Vigilância reforçada contra doenças da vazante em Manaus

Com a descida das águas do rio Negro, a Secretaria Municipal de Saúde (Semsa) vem redobrando os cuidados com a saúde da população que foi atingida pela cheia.

Neste período de vazante, aumenta o risco da contração doenças causadas por vírus, bactérias e parasitas presentes na água contaminada juntamente com o lixo e a sujeira trazidas pelas águas que se acumulam no solo e ficam em contato com as pessoas.

As doenças mais suscetíveis a serem contraídas na vazante, informou o secretário municipal de Saúde, Evandro Melo, são hepatites A e E, leptospirose, febre tifóide, verminoses, gastrenterites, dermatites (doenças de pele), conjuntivites e doenças diarreicas. ” Além dessas doenças, as pessoas ficam mais expostas a acidentes com animais peçonhentos (serpentes, aranhas e escorpião)”, disse.
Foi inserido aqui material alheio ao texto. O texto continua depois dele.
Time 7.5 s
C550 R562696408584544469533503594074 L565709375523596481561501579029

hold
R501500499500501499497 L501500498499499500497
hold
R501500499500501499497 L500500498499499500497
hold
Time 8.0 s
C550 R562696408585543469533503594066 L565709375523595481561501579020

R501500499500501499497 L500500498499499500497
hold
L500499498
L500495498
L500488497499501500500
Segundo a diretora do Departamento de Vigilância Ambiental e Epidemiológica (Dveam), enfermeira Angélica Tavares, o risco de transmissão de doenças se eleva no período da vazante por vários motivos, entre eles, a alta concentração na água de agentes infecciosos e coliformes fecais o que favorece o surgimento de infecção a partir do contato.
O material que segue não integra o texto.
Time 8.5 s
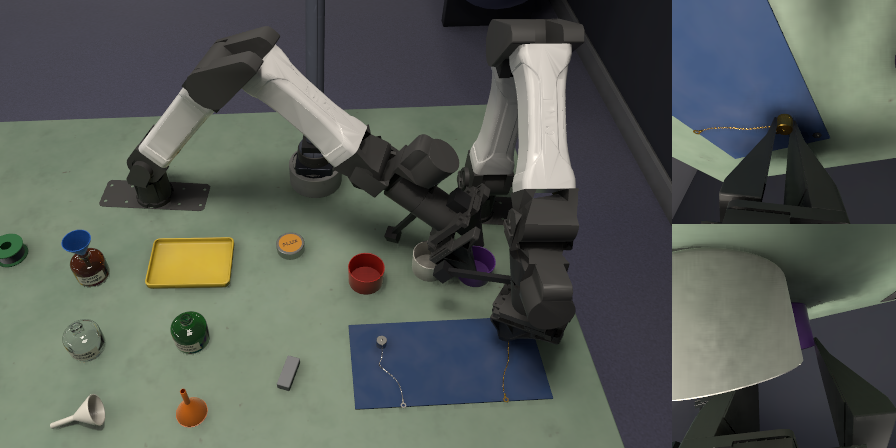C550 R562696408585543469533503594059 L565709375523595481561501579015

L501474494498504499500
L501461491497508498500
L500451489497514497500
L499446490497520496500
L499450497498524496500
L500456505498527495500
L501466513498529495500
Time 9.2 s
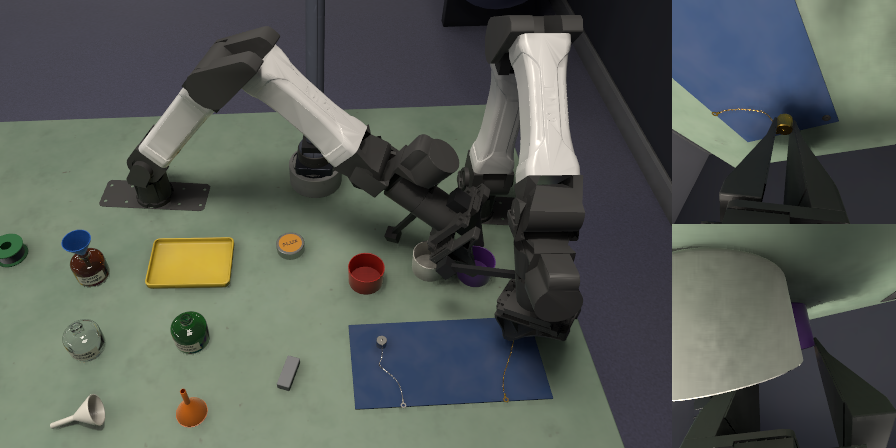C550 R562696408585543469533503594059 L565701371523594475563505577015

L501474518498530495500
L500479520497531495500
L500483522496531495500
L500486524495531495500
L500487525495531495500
A equipe da Semsa, formada por profissionais da Estratégia Saúde da Família, vem realizando um trabalho de prevenção de doenças com ações educativas e de promoção à saúde, especificamente, nas zonas Sul (Raiz, Presidente Vargas, São Geraldo, Betânia e Educandos) e Oeste (São Jorge, Glória, Santo Antonio e São Raimundo) nas Unidades Básicas de Saúde (UBS), comunidades, feiras livres e áreas portuárias, além da distribuição de hipoclorito de sódio para a purificação caseira da água para consumo humano (pingar duas gotas de água sanitária para cada litro de água) e de soro para hidratação oral. Além disso, os agentes comunitários de saúde também orientam sobre os cuidados com o manuseio do lixo e a limpeza da casa e do quintal.
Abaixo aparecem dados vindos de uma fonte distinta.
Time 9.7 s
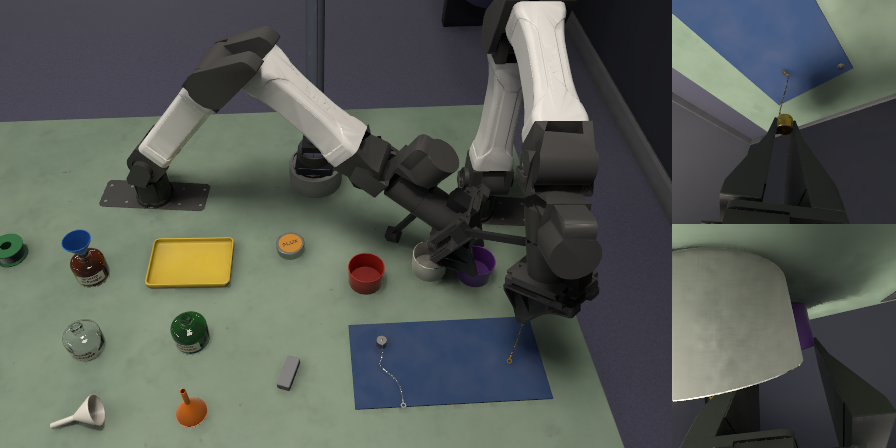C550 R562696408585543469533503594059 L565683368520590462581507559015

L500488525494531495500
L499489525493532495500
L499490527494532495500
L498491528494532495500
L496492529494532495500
A enfermeira Angélica Tavares explica que as doenças da vazante são as mesmas que circulam no período de cheia, as chamadas doenças de veiculação hídrica. No período de janeiro a julho deste ano, ocorreram em Manaus 26.363 casos notificados de doença diarréica aguda. Desse total, o maior número de casos ocorreu no Alvorada (zona Oeste) com um total de 2.036 casos (7,73%), em segundo lugar, o bairro da Cidade Nova (zona Norte) com 1.959 casos (7,43%), seguido de perto pelo bairro da Redenção (zona Oeste) com 1.930 (7,32%). Os casos dessa doença tiveram mais prevalência em janeiro com 5.529 casos, em segundo lugar, o mês de março com 3.898 casos, e em seguida o mês de abril com 3.882 casos de doença diarréica aguda notificados.

Outra doença que teve um grande número de casos notificados, no período de janeiro a julho de 2013, foi a hepatite A com 135 notificações, sendo o mês de março o mês com o maior número de casos registrados (28), seguido do mês de abril com 26 casos. O bairro onde ocorreu maior número de casos foi a Cidade Nova (zona Norte) com 25 casos (18,5%), em segundo lugar aparece o bairro Jorge Teixeira (zona Leste) com 12 casos (8,9%), seguido da Compensa (zona Oeste) com 6 casos (4,5%).